Our research topics (in loose order)

Thermodiffusion (Soret effect) A temperature gradient across a multicomponent fluid leads to a net mass flux and the build-up of a concentration gradient. This effect is known as thermal diffusion, thermodiffusion, or Ludwig-Soret-effect. It is described within the framework of nonequilibrium thermodynamics, where Onsager's phenomenological equations constitute a linear relationship between the thermodynamic forces and the fluxes of heat and matter.

Non-equilibrium fluctuations In the presence of a macroscopic gradient of concentration and/or temperature, the thermodynamic variables exhibit non-equilibrium fluctuations that are drastically different from their equilibrium counterparts. Their intensity is strongly enhanced by several orders of magnitude and grows in particular for small wave numbers. On earth their amplitude is quenched by gravity, but in microgravity the limit is only set by the size of the container.

Ternary mixtures The complexity of diffusion and thermodiffusion processes in multicomponent liquid mixtures grows rapidly with the number of components. While non-isothermal binary mixtures are readily described by two independent coefficients, ternary mixtures already require six, reflecting the cross-coupling among all diffusion processes.

Microgravity We are members of several microgravity research projects aboard the International Space Station ISS. The DCMIX project aims at the measurement of diffusion and thermodiffusion in ternary mixtures. The NeufDix (Giant Fluctuations) project together with the ESA MAP project TechNes and the joint European and Chinese NESTEX project investigates giant fluctuations and non-equilibrium phenomena in soft matter and complex fluids. The ESA projects are supported by the DLR projects BTDCMIX3 and BTGIANT. Image courtesy of NASA.

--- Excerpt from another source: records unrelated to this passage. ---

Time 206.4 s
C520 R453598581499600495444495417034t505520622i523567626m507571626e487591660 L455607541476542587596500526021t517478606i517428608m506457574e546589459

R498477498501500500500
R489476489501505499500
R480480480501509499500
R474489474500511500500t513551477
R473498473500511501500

Marangoni convection in microfludic devices Marangoni convection along a liquid-gas interface within a microfluidic structure leads to a redistribution of sub-micrometer sized tracer particles and the formation of particle accumulation structures. Superposition of a Poiseuille flow allows for particle sorting according to their size.

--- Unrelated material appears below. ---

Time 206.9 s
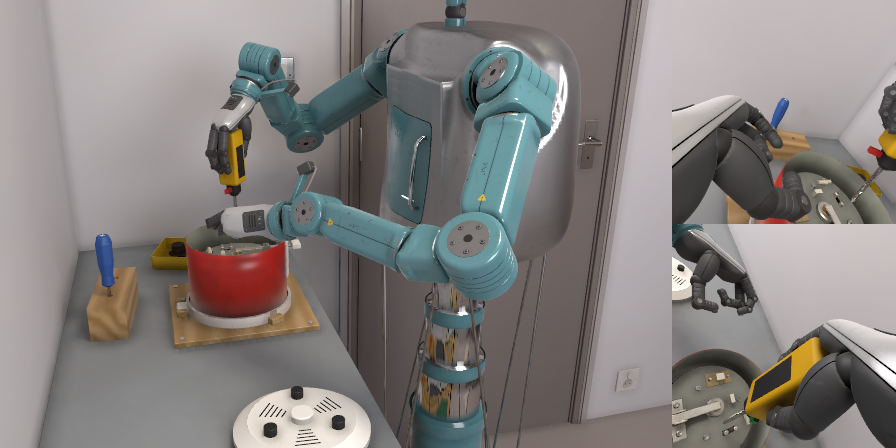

Optically heated colloids Metal colloids absorb laser radiation very efficiently and can be utilized as nanometer-sized highly localized heat sources. If dispersed in binary solvents, their temperature field couples to the order parameter of the mixture.

Light-induced interaction of ferrofluids Some ferrofluids can be 'glued' together by irradiation with visible light to form huge micrometer-sized aggregates which contain more than 107 colloidal particles. Once the light is switched off, the aggregates dissolve again. The mechanism of this fully reversible effect is not understood.

Critical polymer blends and forced spinodal decomposition At the critical point the correlation length of fluctuations diverges and a critical slowing down of diffusion is observed. At the same time the Soret coefficient increases by orders of magnitude and small temperature gradients are sufficient to induce very strong composition changes. Equilibrium phase diagrams loose their conventional meaning and laser heating allows for a controlled forcing of the demixing morphology.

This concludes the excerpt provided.